There was a kernel patch for this chipset back then, which treated all memory above the lower 64MB as a RAM disk, which could then be used as swap space.
This prioritized the faster portion of RAM while still having very fast swapping.
Intel being Intel, back then and now.
There are workarounds, of course. For instance, the A1208 expansion has a jumper that limits added memory from 8MB to 4MB explicitly so that PCMCIA can be used.
So yes, even when your cpu could address similar size of ram, possible it don't have enough page cache for your application.

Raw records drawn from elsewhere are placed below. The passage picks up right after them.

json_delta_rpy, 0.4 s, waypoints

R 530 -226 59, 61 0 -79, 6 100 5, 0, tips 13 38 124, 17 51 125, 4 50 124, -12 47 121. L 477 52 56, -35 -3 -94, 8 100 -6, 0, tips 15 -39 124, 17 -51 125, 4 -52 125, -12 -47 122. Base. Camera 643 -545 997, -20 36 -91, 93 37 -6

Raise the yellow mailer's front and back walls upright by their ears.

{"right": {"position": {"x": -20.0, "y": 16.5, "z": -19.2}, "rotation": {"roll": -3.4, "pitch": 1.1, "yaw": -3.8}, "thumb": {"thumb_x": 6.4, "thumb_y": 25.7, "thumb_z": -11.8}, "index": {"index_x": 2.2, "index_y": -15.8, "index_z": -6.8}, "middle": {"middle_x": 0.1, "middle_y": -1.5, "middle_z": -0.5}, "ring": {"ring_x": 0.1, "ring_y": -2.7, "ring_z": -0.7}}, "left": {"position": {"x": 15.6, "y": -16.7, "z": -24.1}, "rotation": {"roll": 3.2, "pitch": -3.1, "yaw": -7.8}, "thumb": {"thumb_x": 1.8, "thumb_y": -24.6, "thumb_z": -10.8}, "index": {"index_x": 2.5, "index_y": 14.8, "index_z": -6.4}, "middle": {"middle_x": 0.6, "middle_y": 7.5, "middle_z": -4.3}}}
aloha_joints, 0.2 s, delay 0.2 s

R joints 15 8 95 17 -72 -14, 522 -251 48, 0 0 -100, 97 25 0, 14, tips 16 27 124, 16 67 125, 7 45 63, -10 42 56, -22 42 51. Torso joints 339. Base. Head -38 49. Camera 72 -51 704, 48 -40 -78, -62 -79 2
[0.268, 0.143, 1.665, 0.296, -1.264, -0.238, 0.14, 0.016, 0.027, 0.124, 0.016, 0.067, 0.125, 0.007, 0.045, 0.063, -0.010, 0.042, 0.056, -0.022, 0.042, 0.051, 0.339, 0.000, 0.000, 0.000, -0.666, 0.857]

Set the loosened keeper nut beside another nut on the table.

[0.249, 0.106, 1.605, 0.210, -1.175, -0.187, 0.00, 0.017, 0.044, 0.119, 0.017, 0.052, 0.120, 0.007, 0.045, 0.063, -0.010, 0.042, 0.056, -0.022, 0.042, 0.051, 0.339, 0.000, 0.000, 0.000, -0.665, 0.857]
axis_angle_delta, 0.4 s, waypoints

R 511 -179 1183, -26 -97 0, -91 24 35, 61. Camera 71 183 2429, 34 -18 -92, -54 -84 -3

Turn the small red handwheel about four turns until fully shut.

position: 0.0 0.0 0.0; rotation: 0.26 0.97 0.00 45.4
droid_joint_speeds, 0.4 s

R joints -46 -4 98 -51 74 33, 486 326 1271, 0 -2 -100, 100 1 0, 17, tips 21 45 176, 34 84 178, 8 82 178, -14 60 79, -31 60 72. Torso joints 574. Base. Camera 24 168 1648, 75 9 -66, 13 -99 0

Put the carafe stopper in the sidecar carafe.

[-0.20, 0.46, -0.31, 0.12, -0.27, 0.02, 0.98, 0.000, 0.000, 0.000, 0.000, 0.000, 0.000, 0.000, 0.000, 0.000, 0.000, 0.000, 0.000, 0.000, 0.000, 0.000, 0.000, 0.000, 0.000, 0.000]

It was only a few weeks ago that I found out the original BeBOX computers would switch off L2 cache when running in dual CPU mode. It was just a limitation of the memory controller. Again, the thinking of, if you need the extra compute over memory bus it would be a worth while trade off.
Besides web sources, logic dictates this as well: Since dual-cpu was its selling point, it wouldn't make sense to ship a disabled L2 implementaton on the mobo at extra cost. There was no single-cpu model.
We traded the 'Mo RAM' for 'Mo Layers,' and in the process, we lost the ability to reason about what the hardware is actually doing. Sanglard’s breakdowns are always a sobering cold shower for those of us pampered by modern GC and JITs
It looks like Anandtech listed 128Mb for $300 (not inflation adjusted) in 1997. It fell to $150 in 1998 and by 1999 you could buy it for $100.
So 512Mb RAM by the end of 1999 for ~$200 was plausible.
Imagine young would-become engineers at the time finding that adding that second stick to their laptop did in fact, not make their systems magically faster.